In this decision, the court decided that only reasonable accommodations in favour of women can be made under Article 15(3) and that the constitutional guarantee enshrined in Art-16 (2)cannot be entirely obliterated or rendered illusory.

D.P Joshi vs. State of M.P.

It was said that place of residence is a valid criteria for classification and if some college charges less fee to locally domiciled students and more fee to students coming from outside, it would be valid.

Valsamma Paul vs. Coachin Univerity (AIR-1996)

The court ruled in this case that a girl from a high caste marrying a boy from an SC/ST family is not eligible for the reservation benefits available to SC/STs.
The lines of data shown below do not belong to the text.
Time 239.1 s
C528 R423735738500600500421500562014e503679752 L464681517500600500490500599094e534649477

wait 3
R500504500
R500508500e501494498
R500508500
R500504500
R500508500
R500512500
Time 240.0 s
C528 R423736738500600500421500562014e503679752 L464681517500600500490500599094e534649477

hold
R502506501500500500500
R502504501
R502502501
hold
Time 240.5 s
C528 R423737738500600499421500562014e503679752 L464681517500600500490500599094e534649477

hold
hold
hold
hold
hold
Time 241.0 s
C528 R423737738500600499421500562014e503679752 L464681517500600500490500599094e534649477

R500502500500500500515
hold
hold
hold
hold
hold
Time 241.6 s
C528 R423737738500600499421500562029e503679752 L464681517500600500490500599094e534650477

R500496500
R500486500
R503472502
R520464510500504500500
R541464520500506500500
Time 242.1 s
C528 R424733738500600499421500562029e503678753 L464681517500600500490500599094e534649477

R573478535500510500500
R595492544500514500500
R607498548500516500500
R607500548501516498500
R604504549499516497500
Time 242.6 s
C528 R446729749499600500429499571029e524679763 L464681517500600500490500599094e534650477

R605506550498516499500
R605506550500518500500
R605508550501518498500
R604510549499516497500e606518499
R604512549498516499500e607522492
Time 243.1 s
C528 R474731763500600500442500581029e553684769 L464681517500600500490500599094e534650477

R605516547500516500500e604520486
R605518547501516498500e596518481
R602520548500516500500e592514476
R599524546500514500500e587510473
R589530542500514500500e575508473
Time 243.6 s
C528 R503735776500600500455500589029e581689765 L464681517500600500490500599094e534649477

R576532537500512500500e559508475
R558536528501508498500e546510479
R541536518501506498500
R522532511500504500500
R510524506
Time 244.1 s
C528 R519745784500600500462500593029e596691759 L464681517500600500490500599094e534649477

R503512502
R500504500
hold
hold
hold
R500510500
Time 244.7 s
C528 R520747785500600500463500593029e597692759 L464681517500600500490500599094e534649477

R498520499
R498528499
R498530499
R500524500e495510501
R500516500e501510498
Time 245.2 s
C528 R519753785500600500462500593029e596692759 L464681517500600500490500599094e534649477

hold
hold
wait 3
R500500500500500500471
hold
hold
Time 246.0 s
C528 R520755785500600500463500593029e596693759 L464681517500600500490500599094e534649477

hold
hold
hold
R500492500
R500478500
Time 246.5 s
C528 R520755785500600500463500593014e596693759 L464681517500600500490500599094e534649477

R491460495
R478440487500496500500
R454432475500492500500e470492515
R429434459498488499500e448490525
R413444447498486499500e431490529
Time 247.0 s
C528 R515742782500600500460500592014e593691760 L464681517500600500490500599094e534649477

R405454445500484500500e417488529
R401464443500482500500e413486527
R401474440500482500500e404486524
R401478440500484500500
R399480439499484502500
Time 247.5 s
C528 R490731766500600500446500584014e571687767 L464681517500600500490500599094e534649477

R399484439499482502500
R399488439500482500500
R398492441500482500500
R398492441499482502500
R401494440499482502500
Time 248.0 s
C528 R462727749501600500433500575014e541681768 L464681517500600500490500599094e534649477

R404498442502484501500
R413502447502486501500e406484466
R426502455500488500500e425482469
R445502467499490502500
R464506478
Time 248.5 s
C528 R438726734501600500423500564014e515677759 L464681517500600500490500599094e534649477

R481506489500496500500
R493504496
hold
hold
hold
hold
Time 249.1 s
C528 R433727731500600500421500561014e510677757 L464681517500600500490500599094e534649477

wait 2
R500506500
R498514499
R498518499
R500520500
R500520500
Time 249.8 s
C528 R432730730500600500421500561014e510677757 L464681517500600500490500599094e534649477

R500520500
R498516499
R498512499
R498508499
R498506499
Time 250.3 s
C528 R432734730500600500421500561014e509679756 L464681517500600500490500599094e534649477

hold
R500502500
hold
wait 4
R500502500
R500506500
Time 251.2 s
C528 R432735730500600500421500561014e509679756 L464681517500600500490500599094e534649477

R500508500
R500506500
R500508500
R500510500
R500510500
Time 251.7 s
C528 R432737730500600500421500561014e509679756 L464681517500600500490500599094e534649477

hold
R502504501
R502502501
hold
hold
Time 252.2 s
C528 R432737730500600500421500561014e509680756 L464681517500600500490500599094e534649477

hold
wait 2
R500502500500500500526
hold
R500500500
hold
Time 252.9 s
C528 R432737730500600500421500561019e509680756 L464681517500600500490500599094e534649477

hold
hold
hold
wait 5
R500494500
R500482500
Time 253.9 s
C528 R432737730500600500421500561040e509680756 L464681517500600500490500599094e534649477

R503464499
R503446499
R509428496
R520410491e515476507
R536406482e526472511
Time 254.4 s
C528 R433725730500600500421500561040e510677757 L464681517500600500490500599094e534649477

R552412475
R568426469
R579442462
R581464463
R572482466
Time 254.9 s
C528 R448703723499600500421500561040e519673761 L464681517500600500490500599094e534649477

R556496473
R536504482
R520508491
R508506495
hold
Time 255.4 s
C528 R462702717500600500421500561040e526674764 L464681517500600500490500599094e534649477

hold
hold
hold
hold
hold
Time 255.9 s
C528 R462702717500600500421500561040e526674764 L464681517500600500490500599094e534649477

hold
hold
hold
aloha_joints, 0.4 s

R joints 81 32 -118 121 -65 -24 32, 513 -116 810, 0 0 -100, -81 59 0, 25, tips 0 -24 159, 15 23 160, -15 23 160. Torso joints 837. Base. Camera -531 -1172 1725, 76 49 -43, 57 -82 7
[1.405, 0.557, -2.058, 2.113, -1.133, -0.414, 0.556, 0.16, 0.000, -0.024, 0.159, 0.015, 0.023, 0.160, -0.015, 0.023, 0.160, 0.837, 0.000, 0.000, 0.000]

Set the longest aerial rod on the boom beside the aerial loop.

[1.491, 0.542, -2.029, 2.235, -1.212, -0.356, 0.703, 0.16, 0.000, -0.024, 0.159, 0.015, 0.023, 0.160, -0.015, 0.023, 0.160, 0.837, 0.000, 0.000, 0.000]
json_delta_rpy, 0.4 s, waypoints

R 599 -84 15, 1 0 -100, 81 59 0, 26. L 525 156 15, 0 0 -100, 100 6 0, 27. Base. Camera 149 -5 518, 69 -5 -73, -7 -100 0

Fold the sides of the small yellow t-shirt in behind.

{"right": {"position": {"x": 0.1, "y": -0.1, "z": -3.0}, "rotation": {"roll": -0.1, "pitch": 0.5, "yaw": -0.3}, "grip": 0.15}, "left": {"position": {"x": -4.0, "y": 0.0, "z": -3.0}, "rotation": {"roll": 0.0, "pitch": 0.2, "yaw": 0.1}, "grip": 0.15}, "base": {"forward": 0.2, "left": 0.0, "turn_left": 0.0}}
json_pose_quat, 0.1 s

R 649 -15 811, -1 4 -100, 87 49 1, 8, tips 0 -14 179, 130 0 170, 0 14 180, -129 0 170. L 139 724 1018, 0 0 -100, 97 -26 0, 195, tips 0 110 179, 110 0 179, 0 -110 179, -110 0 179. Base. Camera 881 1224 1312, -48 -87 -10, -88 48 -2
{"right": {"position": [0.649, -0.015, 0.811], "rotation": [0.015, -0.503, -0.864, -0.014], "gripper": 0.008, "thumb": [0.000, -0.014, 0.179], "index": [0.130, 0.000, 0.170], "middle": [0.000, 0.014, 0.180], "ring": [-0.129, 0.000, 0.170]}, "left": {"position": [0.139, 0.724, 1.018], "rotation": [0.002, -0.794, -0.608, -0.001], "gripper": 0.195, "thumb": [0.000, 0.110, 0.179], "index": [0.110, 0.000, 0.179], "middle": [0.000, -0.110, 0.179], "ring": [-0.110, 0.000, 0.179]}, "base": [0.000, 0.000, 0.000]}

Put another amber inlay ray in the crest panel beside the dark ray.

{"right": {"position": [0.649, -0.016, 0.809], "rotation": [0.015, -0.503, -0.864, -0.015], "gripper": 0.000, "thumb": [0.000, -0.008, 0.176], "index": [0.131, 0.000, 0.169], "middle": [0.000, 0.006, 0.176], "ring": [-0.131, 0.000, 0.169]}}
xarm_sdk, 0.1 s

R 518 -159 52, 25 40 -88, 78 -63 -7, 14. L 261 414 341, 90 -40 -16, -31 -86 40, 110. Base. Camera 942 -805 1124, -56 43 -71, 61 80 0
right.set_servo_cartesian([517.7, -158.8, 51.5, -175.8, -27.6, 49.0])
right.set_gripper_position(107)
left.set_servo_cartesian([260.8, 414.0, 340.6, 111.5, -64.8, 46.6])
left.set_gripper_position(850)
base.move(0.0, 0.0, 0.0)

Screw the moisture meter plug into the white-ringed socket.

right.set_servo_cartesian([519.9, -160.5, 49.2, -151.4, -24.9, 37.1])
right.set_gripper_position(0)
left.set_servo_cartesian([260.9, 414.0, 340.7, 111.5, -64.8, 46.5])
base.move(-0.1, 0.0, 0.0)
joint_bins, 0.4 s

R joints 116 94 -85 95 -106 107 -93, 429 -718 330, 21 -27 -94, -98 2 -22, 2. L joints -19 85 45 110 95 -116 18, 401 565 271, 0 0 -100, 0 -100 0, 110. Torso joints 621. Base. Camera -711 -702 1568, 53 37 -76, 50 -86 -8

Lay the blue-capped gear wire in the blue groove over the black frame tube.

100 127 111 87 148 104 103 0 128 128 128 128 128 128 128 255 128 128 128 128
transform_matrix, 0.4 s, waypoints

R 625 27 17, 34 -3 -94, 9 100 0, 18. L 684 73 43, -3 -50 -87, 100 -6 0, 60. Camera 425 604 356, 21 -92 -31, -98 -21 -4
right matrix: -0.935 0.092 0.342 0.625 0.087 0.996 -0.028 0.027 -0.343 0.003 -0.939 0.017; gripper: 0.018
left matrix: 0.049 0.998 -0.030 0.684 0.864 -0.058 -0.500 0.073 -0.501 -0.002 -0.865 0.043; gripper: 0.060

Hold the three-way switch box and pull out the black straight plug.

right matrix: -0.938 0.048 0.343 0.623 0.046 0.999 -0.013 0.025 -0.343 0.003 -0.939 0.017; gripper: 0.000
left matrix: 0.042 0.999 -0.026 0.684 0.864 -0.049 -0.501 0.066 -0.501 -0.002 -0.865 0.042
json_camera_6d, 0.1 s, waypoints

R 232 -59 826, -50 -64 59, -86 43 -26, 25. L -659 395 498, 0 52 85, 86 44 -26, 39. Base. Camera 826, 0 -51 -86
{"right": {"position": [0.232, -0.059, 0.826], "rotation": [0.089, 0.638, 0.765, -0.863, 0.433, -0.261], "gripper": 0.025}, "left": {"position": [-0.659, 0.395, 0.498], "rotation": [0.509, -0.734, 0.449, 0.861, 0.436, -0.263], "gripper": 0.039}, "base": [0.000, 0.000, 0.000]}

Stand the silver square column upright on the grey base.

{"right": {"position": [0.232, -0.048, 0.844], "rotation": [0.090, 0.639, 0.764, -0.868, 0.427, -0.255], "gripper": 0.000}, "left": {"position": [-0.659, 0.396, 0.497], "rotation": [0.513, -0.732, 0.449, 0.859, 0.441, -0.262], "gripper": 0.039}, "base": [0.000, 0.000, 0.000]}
The Constitution (93rd Amendment) Act, 2005

The Constitution (93rd Amendment) Act of 2005 modified Article 15, adding a new clause (5). Insofar as such legislation relates to their admission to educational institutions or sub-clause (g) of clause (1) of Art. 19, the State is prohibited from enacting special legislation for the development and betterment of any backward classes of citizens, or for SCs or STs.

Other than the minority institutions referred to in clause (1) of Art. 30, whether assisted or unassisted by the State.

Conclusion of the Article 15

In order to reach those in need, Article 15 has always had to go through a lot of hoops. Since its commencement in 1949, the oppressed situation has vastly improved. In addition, it provides a solid foundation on which the legislature can build policies to encourage peace in society.